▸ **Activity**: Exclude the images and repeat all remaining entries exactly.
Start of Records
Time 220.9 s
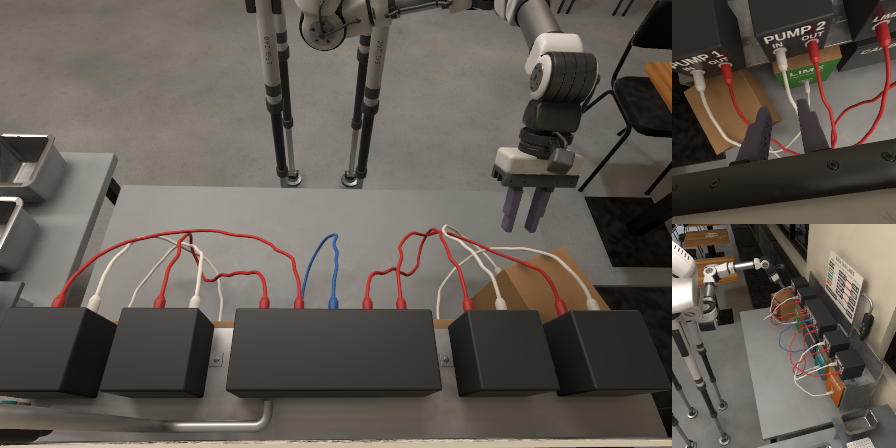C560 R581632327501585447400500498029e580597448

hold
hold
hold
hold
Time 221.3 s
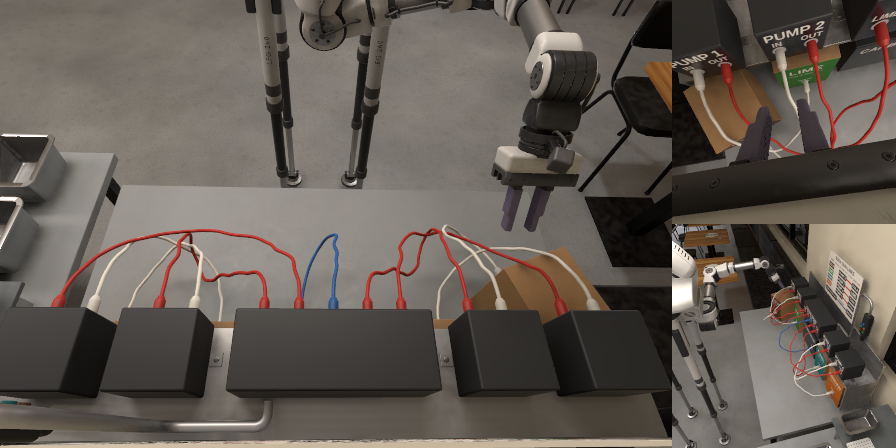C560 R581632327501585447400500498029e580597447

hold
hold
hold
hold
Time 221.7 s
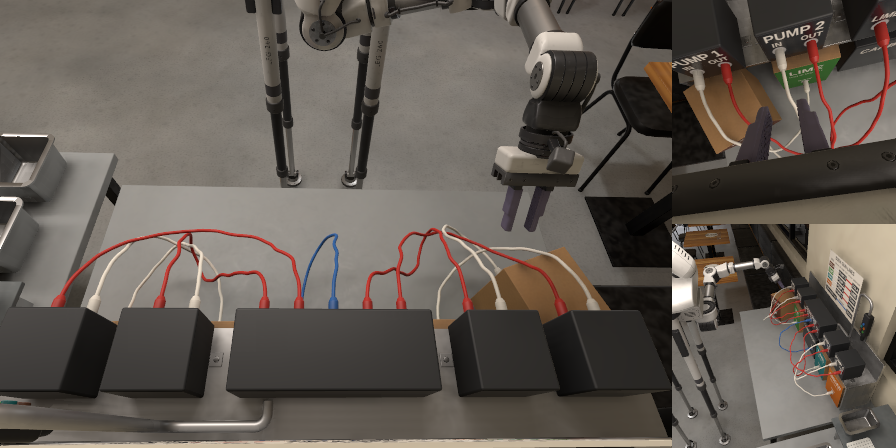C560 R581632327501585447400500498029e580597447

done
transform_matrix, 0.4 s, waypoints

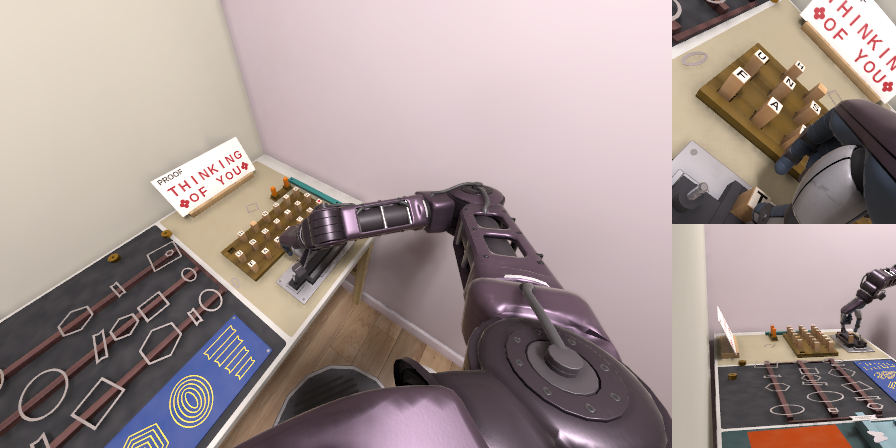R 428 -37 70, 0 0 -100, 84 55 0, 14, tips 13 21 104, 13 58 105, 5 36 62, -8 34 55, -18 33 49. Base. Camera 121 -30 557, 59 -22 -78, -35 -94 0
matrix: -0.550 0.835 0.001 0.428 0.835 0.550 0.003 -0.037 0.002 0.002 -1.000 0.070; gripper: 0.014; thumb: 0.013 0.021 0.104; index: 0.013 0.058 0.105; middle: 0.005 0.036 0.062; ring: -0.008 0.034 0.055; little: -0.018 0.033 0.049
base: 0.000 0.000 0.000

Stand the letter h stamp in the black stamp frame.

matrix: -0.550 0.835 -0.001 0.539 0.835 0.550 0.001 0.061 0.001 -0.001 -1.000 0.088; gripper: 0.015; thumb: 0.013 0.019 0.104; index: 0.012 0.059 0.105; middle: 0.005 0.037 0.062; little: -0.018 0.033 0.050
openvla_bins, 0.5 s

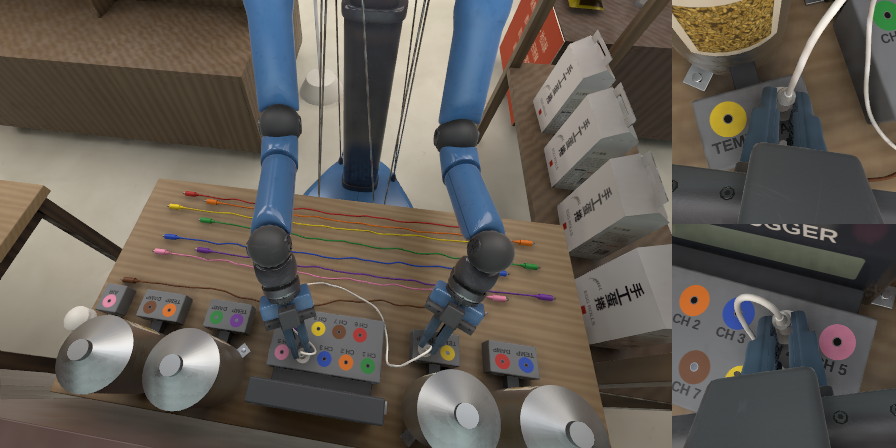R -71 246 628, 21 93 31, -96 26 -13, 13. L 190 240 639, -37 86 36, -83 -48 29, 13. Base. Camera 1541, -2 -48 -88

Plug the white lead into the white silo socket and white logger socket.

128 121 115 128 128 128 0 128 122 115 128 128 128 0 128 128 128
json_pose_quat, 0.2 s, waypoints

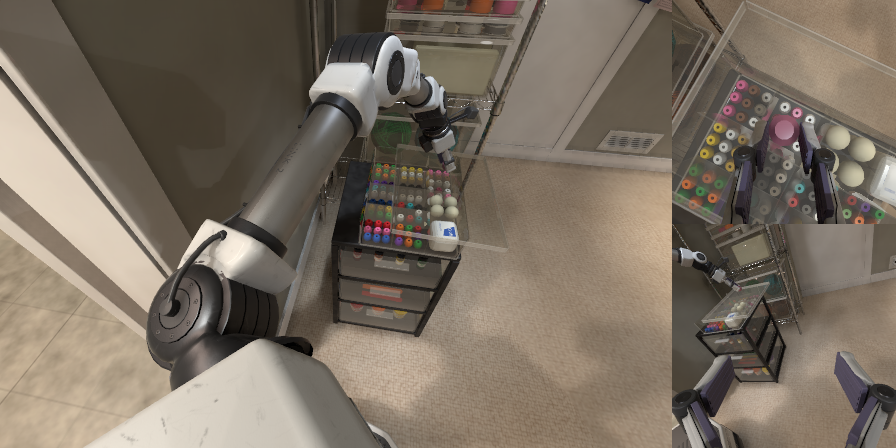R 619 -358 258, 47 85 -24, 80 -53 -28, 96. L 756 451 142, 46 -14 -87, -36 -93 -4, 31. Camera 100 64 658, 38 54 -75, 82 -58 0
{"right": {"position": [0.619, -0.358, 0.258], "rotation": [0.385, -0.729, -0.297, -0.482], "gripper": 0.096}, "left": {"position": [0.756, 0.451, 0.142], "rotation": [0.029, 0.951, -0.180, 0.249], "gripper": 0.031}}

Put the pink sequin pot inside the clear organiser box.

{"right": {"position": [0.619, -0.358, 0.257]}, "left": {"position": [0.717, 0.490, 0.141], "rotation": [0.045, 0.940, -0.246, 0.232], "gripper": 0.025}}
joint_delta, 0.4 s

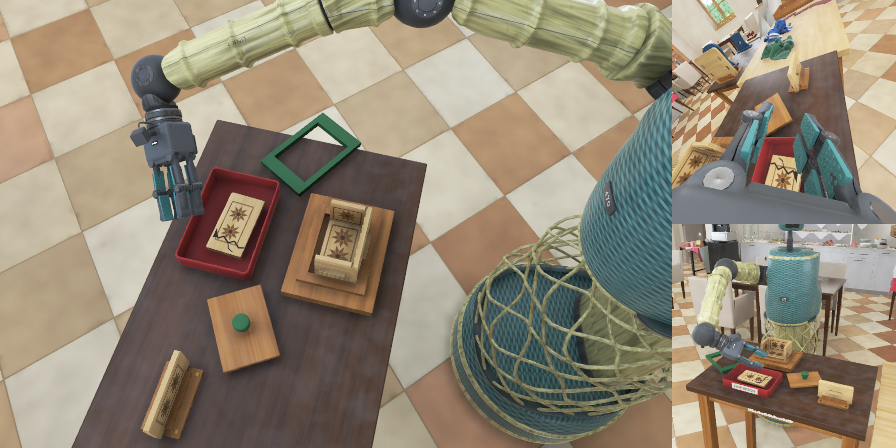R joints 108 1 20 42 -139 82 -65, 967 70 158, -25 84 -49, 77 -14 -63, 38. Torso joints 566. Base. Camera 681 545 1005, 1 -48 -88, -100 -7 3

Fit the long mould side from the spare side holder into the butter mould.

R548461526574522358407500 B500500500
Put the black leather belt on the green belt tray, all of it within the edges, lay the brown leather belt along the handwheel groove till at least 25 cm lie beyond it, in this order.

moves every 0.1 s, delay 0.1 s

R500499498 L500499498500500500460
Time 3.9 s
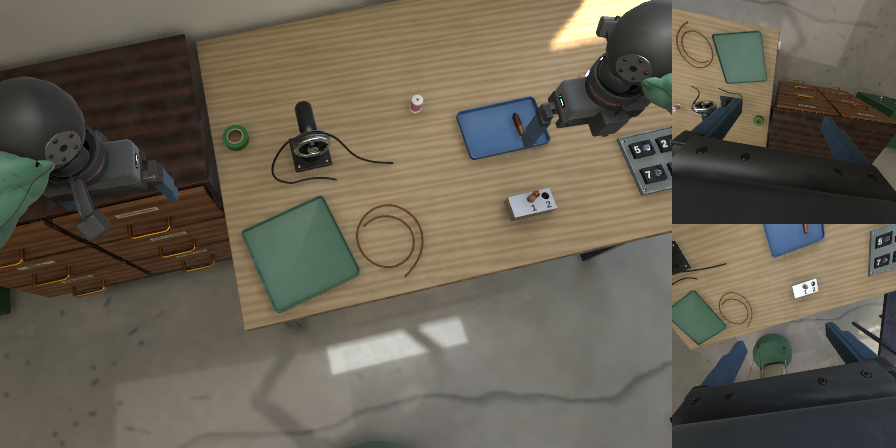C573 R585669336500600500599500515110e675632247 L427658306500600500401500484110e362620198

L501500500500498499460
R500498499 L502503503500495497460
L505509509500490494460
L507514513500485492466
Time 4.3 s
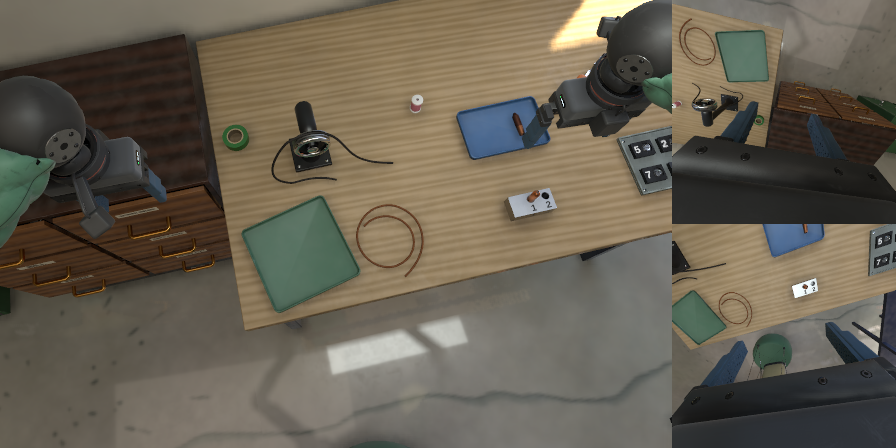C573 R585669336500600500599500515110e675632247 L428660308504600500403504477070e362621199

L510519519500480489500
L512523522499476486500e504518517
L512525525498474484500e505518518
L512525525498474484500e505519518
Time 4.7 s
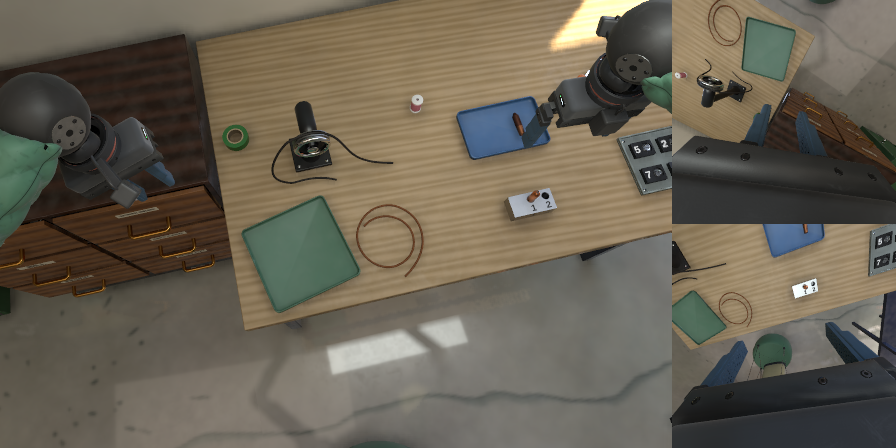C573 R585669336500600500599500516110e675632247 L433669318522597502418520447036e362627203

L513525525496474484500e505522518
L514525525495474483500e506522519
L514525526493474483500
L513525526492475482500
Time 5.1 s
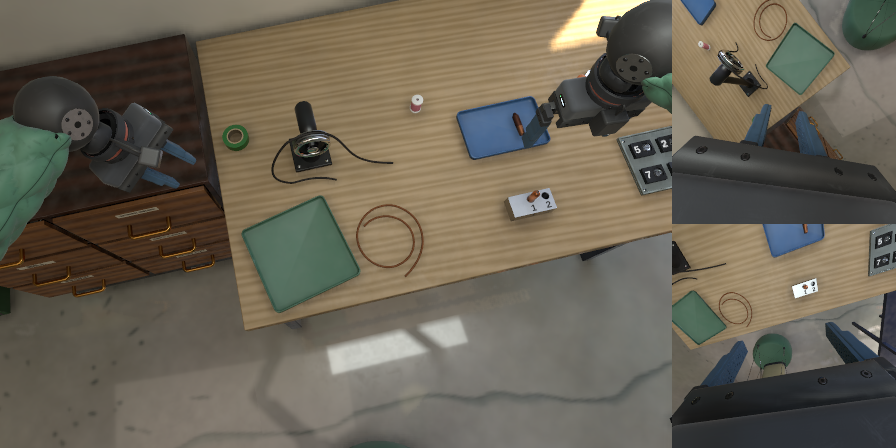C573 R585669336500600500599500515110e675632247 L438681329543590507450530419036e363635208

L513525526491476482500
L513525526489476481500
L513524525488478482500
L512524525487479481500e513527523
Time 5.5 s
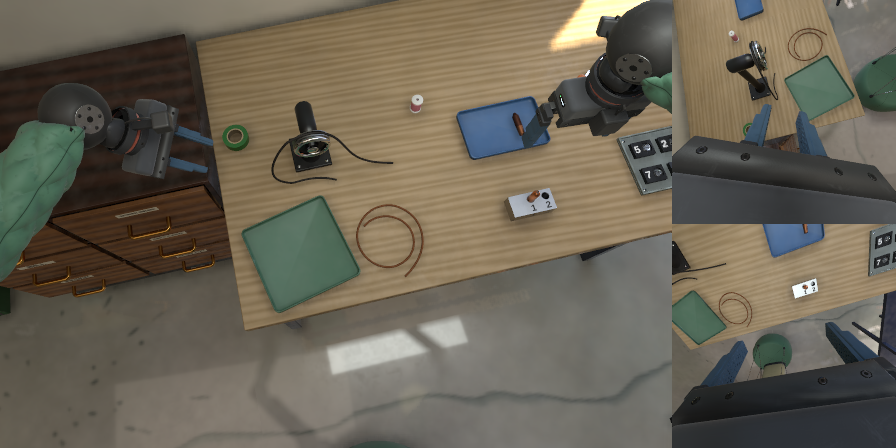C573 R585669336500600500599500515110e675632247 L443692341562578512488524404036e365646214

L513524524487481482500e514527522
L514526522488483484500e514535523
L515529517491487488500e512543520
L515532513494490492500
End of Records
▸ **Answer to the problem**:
Time 220.9 s
C560 R581632327501585447400500498029e580597448

hold
hold
hold
hold
Time 221.3 s
C560 R581632327501585447400500498029e580597447

hold
hold
hold
hold
Time 221.7 s
C560 R581632327501585447400500498029e580597447

done
transform_matrix, 0.4 s, waypoints

R 428 -37 70, 0 0 -100, 84 55 0, 14, tips 13 21 104, 13 58 105, 5 36 62, -8 34 55, -18 33 49. Base. Camera 121 -30 557, 59 -22 -78, -35 -94 0
matrix: -0.550 0.835 0.001 0.428 0.835 0.550 0.003 -0.037 0.002 0.002 -1.000 0.070; gripper: 0.014; thumb: 0.013 0.021 0.104; index: 0.013 0.058 0.105; middle: 0.005 0.036 0.062; ring: -0.008 0.034 0.055; little: -0.018 0.033 0.049
base: 0.000 0.000 0.000

Stand the letter h stamp in the black stamp frame.

matrix: -0.550 0.835 -0.001 0.539 0.835 0.550 0.001 0.061 0.001 -0.001 -1.000 0.088; gripper: 0.015; thumb: 0.013 0.019 0.104; index: 0.012 0.059 0.105; middle: 0.005 0.037 0.062; little: -0.018 0.033 0.050
openvla_bins, 0.5 s

R -71 246 628, 21 93 31, -96 26 -13, 13. L 190 240 639, -37 86 36, -83 -48 29, 13. Base. Camera 1541, -2 -48 -88

Plug the white lead into the white silo socket and white logger socket.

128 121 115 128 128 128 0 128 122 115 128 128 128 0 128 128 128
json_pose_quat, 0.2 s, waypoints

R 619 -358 258, 47 85 -24, 80 -53 -28, 96. L 756 451 142, 46 -14 -87, -36 -93 -4, 31. Camera 100 64 658, 38 54 -75, 82 -58 0
{"right": {"position": [0.619, -0.358, 0.258], "rotation": [0.385, -0.729, -0.297, -0.482], "gripper": 0.096}, "left": {"position": [0.756, 0.451, 0.142], "rotation": [0.029, 0.951, -0.180, 0.249], "gripper": 0.031}}

Put the pink sequin pot inside the clear organiser box.

{"right": {"position": [0.619, -0.358, 0.257]}, "left": {"position": [0.717, 0.490, 0.141], "rotation": [0.045, 0.940, -0.246, 0.232], "gripper": 0.025}}
joint_delta, 0.4 s

R joints 108 1 20 42 -139 82 -65, 967 70 158, -25 84 -49, 77 -14 -63, 38. Torso joints 566. Base. Camera 681 545 1005, 1 -48 -88, -100 -7 3

Fit the long mould side from the spare side holder into the butter mould.

R548461526574522358407500 B500500500
Put the black leather belt on the green belt tray, all of it within the edges, lay the brown leather belt along the handwheel groove till at least 25 cm lie beyond it, in this order.

moves every 0.1 s, delay 0.1 s

R500499498 L500499498500500500460
Time 3.9 s
C573 R585669336500600500599500515110e675632247 L427658306500600500401500484110e362620198

L501500500500498499460
R500498499 L502503503500495497460
L505509509500490494460
L507514513500485492466
Time 4.3 s
C573 R585669336500600500599500515110e675632247 L428660308504600500403504477070e362621199

L510519519500480489500
L512523522499476486500e504518517
L512525525498474484500e505518518
L512525525498474484500e505519518
Time 4.7 s
C573 R585669336500600500599500516110e675632247 L433669318522597502418520447036e362627203

L513525525496474484500e505522518
L514525525495474483500e506522519
L514525526493474483500
L513525526492475482500
Time 5.1 s
C573 R585669336500600500599500515110e675632247 L438681329543590507450530419036e363635208

L513525526491476482500
L513525526489476481500
L513524525488478482500
L512524525487479481500e513527523
Time 5.5 s
C573 R585669336500600500599500515110e675632247 L443692341562578512488524404036e365646214

L513524524487481482500e514527522
L514526522488483484500e514535523
L515529517491487488500e512543520
L515532513494490492500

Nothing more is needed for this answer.